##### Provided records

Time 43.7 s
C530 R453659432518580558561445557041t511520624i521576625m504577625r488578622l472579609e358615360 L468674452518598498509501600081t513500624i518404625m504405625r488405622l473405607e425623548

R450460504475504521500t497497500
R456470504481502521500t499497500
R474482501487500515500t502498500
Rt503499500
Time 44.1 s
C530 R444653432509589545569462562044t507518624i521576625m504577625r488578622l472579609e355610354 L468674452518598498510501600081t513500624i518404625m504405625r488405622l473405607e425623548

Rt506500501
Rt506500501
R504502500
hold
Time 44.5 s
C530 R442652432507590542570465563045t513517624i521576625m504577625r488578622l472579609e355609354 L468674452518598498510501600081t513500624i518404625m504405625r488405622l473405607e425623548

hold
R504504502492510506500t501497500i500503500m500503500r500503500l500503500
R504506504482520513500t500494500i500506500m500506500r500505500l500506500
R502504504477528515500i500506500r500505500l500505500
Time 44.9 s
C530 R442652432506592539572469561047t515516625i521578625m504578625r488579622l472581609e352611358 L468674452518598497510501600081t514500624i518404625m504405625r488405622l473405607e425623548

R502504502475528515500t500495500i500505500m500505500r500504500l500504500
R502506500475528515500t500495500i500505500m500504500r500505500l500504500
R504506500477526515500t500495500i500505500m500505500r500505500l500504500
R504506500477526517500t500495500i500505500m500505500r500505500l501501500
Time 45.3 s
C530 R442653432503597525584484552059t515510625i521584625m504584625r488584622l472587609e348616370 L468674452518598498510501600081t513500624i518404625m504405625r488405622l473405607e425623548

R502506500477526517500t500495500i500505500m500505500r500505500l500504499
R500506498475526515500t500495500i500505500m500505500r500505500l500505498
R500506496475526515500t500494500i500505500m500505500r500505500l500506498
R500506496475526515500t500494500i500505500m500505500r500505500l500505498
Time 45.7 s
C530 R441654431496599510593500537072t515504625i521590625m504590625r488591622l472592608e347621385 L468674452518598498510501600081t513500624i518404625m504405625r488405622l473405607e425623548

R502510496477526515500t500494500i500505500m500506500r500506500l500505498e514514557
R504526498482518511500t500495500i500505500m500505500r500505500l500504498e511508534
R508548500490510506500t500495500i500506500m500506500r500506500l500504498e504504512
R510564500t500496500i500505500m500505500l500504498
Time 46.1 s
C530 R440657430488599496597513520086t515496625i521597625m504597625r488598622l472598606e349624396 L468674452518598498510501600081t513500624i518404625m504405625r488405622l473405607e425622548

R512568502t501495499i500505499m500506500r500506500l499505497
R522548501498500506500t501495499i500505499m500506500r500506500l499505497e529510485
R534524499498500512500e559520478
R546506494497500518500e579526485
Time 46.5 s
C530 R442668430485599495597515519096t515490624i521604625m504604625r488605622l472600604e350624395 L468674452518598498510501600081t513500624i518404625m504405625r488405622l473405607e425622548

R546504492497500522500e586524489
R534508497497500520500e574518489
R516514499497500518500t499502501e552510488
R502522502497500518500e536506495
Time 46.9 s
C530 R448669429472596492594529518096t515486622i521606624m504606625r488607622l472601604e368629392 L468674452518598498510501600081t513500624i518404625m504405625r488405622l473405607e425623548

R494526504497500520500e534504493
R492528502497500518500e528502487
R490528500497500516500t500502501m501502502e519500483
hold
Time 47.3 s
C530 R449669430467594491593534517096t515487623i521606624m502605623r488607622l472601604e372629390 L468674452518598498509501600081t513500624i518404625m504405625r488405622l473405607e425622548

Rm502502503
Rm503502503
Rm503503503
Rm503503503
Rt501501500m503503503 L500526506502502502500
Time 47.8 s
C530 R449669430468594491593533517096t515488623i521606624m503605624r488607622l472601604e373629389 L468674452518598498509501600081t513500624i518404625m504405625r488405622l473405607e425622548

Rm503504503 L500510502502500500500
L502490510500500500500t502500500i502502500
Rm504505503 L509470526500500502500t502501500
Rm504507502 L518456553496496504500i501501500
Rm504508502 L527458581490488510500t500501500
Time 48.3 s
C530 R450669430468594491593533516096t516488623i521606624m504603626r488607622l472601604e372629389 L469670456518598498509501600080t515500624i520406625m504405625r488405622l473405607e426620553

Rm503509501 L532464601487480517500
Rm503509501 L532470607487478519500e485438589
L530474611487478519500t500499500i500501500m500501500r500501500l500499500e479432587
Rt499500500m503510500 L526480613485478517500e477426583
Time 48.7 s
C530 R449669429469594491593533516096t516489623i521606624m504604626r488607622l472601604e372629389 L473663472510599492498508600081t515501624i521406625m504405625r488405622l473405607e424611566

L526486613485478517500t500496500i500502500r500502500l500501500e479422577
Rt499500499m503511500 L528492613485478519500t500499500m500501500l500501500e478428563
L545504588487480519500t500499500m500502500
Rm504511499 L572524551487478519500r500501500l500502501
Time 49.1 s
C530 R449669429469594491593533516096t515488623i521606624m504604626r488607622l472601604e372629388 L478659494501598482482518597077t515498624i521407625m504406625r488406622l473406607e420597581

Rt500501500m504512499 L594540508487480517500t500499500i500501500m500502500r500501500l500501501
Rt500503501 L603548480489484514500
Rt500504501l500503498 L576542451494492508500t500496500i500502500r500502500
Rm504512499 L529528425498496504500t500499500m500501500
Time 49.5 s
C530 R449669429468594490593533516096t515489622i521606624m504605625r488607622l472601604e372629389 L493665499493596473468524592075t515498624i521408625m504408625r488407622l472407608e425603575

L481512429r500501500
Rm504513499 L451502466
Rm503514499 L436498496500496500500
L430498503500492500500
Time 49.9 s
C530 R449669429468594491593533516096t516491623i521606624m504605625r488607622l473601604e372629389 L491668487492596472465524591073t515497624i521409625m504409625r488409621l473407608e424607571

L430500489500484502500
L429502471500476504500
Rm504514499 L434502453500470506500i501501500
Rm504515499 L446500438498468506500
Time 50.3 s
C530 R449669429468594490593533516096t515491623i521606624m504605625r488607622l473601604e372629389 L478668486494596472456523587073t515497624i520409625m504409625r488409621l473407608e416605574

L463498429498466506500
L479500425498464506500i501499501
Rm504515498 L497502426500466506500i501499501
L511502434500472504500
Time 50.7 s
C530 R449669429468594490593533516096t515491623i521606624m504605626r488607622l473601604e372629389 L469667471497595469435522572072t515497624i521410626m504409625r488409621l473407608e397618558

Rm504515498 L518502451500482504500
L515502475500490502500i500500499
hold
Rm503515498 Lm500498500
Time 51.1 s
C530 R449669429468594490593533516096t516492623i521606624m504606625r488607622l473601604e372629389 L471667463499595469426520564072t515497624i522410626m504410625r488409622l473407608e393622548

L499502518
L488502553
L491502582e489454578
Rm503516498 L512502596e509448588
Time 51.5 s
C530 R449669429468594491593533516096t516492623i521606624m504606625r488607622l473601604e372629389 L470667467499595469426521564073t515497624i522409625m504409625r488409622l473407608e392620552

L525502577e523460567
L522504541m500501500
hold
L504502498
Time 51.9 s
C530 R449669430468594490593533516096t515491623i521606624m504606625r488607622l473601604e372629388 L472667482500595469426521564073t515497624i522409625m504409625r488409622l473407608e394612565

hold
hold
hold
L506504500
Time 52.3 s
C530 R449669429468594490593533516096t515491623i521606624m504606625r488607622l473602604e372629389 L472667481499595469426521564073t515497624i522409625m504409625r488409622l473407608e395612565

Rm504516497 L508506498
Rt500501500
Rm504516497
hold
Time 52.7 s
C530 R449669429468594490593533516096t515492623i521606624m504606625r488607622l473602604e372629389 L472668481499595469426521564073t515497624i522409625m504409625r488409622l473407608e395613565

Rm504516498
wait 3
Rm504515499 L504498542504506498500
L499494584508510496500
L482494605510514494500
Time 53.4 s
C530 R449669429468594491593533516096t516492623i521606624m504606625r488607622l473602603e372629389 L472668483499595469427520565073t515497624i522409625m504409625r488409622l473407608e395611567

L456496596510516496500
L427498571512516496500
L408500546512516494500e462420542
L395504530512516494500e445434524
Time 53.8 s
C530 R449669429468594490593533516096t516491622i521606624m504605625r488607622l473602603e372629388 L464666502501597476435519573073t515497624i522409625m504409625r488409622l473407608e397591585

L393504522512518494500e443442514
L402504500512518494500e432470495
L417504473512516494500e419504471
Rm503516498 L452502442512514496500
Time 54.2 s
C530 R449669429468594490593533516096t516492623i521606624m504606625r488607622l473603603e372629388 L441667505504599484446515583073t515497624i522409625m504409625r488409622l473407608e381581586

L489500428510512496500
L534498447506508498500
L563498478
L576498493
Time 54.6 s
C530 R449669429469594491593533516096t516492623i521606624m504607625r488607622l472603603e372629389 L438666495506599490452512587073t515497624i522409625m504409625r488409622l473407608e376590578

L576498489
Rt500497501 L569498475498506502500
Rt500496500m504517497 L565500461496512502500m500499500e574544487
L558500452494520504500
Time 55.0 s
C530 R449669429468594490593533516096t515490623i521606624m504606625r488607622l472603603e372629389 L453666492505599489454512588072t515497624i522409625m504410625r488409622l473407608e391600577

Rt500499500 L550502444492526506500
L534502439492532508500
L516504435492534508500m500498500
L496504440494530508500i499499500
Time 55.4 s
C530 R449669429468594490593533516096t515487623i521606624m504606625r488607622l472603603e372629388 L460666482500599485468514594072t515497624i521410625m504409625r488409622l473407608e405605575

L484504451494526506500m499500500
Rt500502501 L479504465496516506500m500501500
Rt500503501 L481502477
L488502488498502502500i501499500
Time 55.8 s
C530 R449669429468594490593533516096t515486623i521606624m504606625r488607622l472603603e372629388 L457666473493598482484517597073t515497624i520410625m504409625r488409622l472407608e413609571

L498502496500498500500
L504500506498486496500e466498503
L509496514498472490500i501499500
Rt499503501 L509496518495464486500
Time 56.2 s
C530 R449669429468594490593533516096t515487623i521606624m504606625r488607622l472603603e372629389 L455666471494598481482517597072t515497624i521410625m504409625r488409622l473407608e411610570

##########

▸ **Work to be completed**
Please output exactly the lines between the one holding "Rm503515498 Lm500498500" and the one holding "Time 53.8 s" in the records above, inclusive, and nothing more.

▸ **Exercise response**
Rm503515498 Lm500498500
Time 51.1 s
C530 R449669429468594490593533516096t516492623i521606624m504606625r488607622l473601604e372629389 L471667463499595469426520564072t515497624i522410626m504410625r488409622l473407608e393622548

L499502518
L488502553
L491502582e489454578
Rm503516498 L512502596e509448588
Time 51.5 s
C530 R449669429468594491593533516096t516492623i521606624m504606625r488607622l473601604e372629389 L470667467499595469426521564073t515497624i522409625m504409625r488409622l473407608e392620552

L525502577e523460567
L522504541m500501500
hold
L504502498
Time 51.9 s
C530 R449669430468594490593533516096t515491623i521606624m504606625r488607622l473601604e372629388 L472667482500595469426521564073t515497624i522409625m504409625r488409622l473407608e394612565

hold
hold
hold
L506504500
Time 52.3 s
C530 R449669429468594490593533516096t515491623i521606624m504606625r488607622l473602604e372629389 L472667481499595469426521564073t515497624i522409625m504409625r488409622l473407608e395612565

Rm504516497 L508506498
Rt500501500
Rm504516497
hold
Time 52.7 s
C530 R449669429468594490593533516096t515492623i521606624m504606625r488607622l473602604e372629389 L472668481499595469426521564073t515497624i522409625m504409625r488409622l473407608e395613565

Rm504516498
wait 3
Rm504515499 L504498542504506498500
L499494584508510496500
L482494605510514494500
Time 53.4 s
C530 R449669429468594491593533516096t516492623i521606624m504606625r488607622l473602603e372629389 L472668483499595469427520565073t515497624i522409625m504409625r488409622l473407608e395611567

L456496596510516496500
L427498571512516496500
L408500546512516494500e462420542
L395504530512516494500e445434524
Time 53.8 s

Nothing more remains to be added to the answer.